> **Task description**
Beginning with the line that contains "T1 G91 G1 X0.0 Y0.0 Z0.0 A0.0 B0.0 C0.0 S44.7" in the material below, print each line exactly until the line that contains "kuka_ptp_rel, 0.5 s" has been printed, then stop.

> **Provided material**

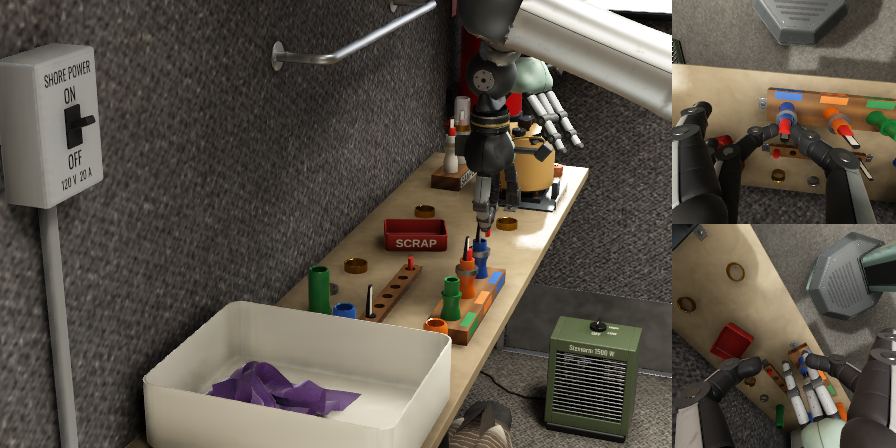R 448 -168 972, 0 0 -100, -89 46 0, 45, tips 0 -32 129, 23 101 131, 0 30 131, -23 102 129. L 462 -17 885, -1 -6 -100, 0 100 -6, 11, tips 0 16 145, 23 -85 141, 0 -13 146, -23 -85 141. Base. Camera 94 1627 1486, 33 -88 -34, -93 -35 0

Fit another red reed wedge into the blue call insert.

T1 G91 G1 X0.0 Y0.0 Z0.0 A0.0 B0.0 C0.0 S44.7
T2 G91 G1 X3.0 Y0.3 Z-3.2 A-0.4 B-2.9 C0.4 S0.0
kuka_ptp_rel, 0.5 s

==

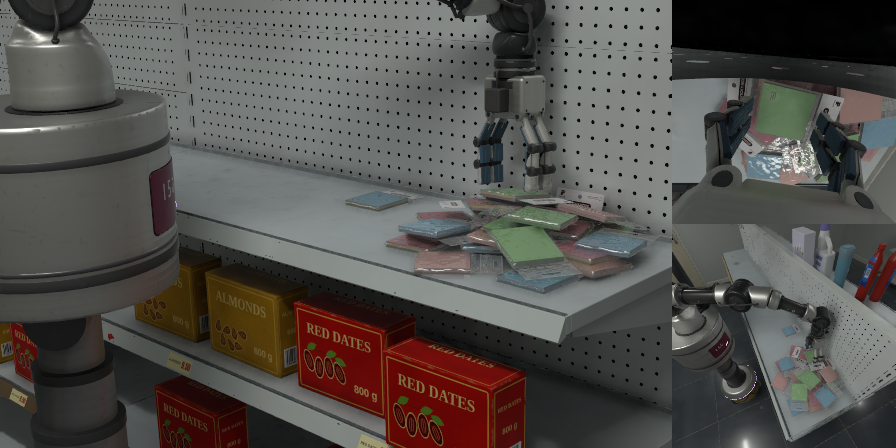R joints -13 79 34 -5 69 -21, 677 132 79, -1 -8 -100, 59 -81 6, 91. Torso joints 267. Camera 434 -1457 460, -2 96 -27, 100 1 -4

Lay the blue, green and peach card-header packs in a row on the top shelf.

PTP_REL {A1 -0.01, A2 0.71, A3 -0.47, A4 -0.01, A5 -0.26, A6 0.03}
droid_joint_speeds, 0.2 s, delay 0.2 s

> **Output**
T1 G91 G1 X0.0 Y0.0 Z0.0 A0.0 B0.0 C0.0 S44.7
T2 G91 G1 X3.0 Y0.3 Z-3.2 A-0.4 B-2.9 C0.4 S0.0
kuka_ptp_rel, 0.5 s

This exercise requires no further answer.